How can ePrescribing help my staff?

We all know health care delivery is a team sport. Primary care is no exception, and primary care in a pandemic is absolutely a team sport.

Often, when we talk about healthcare transformation we focus on patients or providers. While this may be an important place to spend and focus energy, we often ignore the silent engine that keeps many medical practices humming along so primary care providers can stay on time and patients can receive the services they need.

Medical office assistants, secretaries, registered nurses, registered practical nurses, and physician assistants — these people are the backbone of many medical offices.

A wise friend once told me that health care processes are “kludgey“. Let me save you the Urban Dictionary lookup: “Kludgey — awkwardly or inelegantly made or done“.

Sound like any part of health care you have encountered recently?

Health care is a quilt or a patchwork — an ugly quilt that you don’t take out but leave hidden in the attic. Before the mass adoption of technology, health care worked reasonably well. Everyone used paper, the telephone and had close working relationships.

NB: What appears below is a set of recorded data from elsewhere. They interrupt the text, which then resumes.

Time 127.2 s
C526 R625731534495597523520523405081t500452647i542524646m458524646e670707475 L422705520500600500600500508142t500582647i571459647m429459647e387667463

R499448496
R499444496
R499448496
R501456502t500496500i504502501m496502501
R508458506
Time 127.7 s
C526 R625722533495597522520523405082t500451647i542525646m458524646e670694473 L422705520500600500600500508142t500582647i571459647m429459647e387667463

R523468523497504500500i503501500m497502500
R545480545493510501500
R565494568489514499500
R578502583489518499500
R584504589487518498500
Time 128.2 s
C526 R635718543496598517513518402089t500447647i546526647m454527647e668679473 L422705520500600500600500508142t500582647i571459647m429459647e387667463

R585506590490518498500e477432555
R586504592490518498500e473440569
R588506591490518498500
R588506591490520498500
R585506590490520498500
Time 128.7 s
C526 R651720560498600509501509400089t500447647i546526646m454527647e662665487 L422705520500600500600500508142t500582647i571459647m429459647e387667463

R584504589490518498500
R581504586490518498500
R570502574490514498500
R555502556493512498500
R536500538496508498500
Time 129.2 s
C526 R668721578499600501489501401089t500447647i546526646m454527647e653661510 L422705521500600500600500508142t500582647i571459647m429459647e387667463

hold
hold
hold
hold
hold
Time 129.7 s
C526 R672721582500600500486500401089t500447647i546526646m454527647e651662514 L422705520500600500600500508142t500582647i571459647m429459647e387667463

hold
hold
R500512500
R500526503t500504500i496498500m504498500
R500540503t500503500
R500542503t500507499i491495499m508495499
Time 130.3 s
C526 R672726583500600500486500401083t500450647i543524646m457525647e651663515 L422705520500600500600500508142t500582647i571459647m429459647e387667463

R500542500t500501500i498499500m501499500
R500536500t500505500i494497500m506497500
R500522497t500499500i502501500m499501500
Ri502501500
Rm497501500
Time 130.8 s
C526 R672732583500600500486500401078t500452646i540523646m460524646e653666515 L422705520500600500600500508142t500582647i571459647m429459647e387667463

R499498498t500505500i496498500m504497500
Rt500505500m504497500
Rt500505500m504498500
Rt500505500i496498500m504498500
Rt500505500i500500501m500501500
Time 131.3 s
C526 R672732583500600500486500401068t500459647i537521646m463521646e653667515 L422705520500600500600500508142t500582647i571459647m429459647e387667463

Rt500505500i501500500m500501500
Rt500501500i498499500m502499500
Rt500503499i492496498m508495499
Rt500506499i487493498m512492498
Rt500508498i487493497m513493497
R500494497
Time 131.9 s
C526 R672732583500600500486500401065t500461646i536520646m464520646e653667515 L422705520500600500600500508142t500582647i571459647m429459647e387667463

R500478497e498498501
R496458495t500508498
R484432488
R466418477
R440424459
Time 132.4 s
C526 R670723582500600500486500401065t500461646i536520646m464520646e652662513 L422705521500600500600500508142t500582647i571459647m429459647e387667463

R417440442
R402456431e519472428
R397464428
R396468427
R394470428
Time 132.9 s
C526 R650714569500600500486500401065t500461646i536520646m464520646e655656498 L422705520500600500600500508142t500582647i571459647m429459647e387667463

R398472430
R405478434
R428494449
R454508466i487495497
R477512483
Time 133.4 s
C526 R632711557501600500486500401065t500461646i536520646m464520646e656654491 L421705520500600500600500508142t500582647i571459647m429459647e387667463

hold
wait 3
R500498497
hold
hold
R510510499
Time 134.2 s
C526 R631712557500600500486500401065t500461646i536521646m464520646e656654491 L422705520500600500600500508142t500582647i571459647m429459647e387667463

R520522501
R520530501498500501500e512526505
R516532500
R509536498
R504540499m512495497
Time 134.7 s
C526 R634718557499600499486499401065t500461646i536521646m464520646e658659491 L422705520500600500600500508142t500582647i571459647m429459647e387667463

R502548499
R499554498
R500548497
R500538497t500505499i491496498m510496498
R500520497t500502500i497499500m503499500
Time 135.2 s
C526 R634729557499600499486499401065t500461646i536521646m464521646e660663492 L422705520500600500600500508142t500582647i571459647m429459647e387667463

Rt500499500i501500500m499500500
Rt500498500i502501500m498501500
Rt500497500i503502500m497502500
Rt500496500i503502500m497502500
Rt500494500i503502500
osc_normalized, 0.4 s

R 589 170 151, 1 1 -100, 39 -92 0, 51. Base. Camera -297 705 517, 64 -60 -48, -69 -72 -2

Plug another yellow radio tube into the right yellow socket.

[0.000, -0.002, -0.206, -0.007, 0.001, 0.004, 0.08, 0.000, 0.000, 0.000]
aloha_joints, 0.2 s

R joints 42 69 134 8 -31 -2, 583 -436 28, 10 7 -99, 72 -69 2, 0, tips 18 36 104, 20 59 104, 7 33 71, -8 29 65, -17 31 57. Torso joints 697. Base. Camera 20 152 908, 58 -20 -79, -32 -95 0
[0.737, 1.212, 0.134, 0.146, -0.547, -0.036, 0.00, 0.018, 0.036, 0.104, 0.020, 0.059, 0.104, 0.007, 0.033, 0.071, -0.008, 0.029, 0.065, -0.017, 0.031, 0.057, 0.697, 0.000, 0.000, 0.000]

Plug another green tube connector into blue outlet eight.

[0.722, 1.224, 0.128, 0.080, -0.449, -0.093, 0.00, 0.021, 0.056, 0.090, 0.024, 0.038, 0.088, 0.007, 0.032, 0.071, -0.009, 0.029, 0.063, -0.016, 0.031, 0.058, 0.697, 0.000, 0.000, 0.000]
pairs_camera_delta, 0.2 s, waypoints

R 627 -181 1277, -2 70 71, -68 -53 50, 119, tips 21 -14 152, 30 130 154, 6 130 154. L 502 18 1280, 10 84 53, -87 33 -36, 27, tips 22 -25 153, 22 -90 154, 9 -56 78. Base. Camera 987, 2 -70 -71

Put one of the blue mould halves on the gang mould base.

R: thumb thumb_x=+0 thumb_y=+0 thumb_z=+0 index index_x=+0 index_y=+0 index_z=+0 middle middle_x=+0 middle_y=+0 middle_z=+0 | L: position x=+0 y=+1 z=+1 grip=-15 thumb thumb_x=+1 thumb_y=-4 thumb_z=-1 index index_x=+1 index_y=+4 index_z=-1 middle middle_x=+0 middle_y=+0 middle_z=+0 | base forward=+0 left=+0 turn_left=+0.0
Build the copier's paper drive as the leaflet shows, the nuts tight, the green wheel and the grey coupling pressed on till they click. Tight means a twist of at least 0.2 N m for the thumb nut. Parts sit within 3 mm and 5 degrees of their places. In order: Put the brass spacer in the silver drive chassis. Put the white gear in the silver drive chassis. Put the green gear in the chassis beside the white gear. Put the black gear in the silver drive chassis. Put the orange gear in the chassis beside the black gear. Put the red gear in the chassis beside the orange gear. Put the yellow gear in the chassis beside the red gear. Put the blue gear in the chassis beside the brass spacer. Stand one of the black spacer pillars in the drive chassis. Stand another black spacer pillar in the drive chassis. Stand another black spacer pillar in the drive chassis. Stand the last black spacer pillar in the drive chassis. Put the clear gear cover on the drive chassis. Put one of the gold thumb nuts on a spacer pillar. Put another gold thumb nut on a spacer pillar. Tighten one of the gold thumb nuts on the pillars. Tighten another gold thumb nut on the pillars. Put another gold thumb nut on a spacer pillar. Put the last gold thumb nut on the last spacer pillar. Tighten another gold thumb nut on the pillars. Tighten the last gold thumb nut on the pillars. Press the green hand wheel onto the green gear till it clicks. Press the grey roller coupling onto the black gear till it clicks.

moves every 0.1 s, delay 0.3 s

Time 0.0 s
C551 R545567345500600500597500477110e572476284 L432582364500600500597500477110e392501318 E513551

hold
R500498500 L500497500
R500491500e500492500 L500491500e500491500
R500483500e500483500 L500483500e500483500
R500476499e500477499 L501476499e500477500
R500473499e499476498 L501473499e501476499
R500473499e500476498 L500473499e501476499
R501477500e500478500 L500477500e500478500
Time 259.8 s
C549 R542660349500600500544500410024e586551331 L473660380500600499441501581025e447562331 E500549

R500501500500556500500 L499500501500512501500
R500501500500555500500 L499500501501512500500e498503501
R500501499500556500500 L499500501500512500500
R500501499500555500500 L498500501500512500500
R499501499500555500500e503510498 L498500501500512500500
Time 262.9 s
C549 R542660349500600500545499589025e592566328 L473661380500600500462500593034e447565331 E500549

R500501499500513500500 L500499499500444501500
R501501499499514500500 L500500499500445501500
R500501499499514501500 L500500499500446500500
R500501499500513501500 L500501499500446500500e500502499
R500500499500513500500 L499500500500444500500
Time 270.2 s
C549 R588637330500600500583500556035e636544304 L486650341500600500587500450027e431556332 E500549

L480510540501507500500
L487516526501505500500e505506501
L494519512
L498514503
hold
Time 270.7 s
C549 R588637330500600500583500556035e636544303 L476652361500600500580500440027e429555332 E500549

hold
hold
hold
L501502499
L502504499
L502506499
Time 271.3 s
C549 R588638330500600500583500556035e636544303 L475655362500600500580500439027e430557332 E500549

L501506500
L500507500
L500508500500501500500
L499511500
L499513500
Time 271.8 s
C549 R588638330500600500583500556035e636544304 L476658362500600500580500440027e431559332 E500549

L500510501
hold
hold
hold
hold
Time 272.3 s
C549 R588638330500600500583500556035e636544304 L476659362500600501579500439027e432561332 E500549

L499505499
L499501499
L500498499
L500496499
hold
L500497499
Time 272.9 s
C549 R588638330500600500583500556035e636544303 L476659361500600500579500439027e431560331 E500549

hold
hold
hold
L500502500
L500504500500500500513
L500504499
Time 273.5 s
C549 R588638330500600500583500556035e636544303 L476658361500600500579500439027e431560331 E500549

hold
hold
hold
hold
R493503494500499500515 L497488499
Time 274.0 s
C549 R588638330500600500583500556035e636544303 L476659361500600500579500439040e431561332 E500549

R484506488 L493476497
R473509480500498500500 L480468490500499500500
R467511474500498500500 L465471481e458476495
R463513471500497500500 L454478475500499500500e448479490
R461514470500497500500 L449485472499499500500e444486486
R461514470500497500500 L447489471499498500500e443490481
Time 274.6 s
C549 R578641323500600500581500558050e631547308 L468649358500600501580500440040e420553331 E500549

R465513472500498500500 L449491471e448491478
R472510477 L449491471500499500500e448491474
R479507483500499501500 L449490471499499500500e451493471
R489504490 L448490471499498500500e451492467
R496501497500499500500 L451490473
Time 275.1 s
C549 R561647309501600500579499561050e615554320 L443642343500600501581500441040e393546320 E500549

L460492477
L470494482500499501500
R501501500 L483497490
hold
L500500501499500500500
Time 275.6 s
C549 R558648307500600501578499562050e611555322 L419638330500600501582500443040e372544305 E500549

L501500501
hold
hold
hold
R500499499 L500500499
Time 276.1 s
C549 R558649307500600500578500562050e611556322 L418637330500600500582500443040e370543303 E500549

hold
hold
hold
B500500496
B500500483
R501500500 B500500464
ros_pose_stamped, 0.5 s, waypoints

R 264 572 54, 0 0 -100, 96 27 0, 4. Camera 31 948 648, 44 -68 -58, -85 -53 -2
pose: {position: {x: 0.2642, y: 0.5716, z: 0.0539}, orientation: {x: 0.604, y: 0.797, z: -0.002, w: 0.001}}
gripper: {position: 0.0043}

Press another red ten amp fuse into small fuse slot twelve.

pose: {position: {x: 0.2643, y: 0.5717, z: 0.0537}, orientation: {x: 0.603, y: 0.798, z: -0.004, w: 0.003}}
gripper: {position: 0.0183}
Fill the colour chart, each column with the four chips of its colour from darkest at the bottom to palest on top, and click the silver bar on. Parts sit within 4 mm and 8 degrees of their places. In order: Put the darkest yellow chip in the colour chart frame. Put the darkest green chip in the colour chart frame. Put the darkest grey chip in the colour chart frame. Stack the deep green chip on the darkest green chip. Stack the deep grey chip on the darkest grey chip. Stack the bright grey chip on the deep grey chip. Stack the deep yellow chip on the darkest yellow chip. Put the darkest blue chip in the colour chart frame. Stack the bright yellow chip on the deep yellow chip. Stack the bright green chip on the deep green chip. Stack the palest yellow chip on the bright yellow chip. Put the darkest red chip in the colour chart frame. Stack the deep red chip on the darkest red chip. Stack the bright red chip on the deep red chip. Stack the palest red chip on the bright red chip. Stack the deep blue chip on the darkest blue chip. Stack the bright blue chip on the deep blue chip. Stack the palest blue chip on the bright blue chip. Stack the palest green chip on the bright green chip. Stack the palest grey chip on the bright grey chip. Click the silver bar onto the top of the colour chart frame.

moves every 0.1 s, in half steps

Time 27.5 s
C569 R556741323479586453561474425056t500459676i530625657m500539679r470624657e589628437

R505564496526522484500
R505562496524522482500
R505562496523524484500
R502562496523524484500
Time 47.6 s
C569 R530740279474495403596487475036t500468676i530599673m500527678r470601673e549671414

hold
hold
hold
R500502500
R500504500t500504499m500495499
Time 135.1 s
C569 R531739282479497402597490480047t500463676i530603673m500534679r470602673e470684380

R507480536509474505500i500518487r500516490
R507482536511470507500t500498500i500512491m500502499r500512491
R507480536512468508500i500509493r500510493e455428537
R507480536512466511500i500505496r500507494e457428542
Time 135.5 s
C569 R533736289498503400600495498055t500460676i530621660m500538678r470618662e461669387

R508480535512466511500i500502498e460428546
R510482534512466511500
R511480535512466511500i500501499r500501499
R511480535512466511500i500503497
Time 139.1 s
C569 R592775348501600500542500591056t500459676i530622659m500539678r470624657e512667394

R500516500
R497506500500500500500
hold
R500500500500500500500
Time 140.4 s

However, technology and our increasing complexity has made care delivery more challenging. As the system has become increasingly digitized, we have not coordinated our modernization well. Hospitals have hospital information systems, community physicians have electronic medical records, pharmacists have pharmacy management systems.

What do all of these systems have in common? Well, none of them talk to each other! So then, how do we make them talk to each other? We introduce humans into the non-integrated aspects of the pathway to integrate them.

The same friend who taught me about kludgey systems also taught me another phrase: faxes are a “time vampire“. They require a substantial investment of human capital; often bodies need to be thrown at the lack of technical integration to manually integrate information. Practically, this means checking a fax folder, saving faxes in charts, sending messages and notifying providers to send a script.

So why am I talking about all of this?

I’m talking about it to point out the fact that secretaries, MOAs (Medical Office Administrators) and nursing staff, who for decades have provided front line care and built relationships with patients and their families, have increasingly become seconded by a fax machine which needs their time and energy to send single, short, asynchronous communications to a pharmacy on behalf of a provider.

The fax is the single biggest wasted investment in health care today.

We can collect no data, and sharing information is often like playing a game of broken telephone. There are many risks to our current way of working — patients experience delays in care, and care providers and frontline staff waste countless hours communicating in a way that was modern in 1980.

Here is the good news…

e-Prescribing does away with the kludgey fax when it comes to prescribing

e-Prescribing provides the ability for a pharmacist to communicate directly with a physician. No more having to ask staff to act as a messenger; their invaluable time can be reinvested in front line care, preventative care work and so many other things they have not had capacity to do.

So ask yourself the question:
Would I rather have my staff caring for a fax machine during the day or for my patients?